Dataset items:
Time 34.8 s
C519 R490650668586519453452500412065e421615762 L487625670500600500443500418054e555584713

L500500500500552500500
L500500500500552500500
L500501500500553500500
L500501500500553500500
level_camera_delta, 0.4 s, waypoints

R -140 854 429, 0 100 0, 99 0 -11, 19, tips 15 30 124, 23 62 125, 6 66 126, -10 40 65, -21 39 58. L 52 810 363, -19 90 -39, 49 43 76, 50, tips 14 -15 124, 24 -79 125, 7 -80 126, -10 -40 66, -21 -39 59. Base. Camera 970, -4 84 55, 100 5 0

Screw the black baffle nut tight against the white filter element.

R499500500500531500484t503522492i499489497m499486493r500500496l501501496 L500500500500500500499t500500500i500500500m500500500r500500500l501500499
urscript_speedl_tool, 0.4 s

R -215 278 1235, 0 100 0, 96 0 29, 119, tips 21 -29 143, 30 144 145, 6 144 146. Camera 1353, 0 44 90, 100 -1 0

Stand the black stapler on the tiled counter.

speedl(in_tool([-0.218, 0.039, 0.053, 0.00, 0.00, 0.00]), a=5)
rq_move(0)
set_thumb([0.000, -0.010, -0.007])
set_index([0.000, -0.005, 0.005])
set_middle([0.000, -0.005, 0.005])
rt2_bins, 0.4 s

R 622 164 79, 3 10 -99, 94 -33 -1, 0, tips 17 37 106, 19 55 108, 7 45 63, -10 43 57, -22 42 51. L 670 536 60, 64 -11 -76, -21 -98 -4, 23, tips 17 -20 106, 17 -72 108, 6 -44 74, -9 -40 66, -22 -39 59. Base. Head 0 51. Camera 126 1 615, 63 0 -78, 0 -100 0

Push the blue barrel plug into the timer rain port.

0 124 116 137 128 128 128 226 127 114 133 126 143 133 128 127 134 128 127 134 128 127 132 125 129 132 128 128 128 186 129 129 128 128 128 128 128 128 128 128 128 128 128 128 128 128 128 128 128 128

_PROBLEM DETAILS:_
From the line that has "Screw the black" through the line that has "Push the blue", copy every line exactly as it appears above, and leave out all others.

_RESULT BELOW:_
Screw the black baffle nut tight against the white filter element.

R499500500500531500484t503522492i499489497m499486493r500500496l501501496 L500500500500500500499t500500500i500500500m500500500r500500500l501500499
urscript_speedl_tool, 0.4 s

R -215 278 1235, 0 100 0, 96 0 29, 119, tips 21 -29 143, 30 144 145, 6 144 146. Camera 1353, 0 44 90, 100 -1 0

Stand the black stapler on the tiled counter.

speedl(in_tool([-0.218, 0.039, 0.053, 0.00, 0.00, 0.00]), a=5)
rq_move(0)
set_thumb([0.000, -0.010, -0.007])
set_index([0.000, -0.005, 0.005])
set_middle([0.000, -0.005, 0.005])
rt2_bins, 0.4 s

R 622 164 79, 3 10 -99, 94 -33 -1, 0, tips 17 37 106, 19 55 108, 7 45 63, -10 43 57, -22 42 51. L 670 536 60, 64 -11 -76, -21 -98 -4, 23, tips 17 -20 106, 17 -72 108, 6 -44 74, -9 -40 66, -22 -39 59. Base. Head 0 51. Camera 126 1 615, 63 0 -78, 0 -100 0

Push the blue barrel plug into the timer rain port.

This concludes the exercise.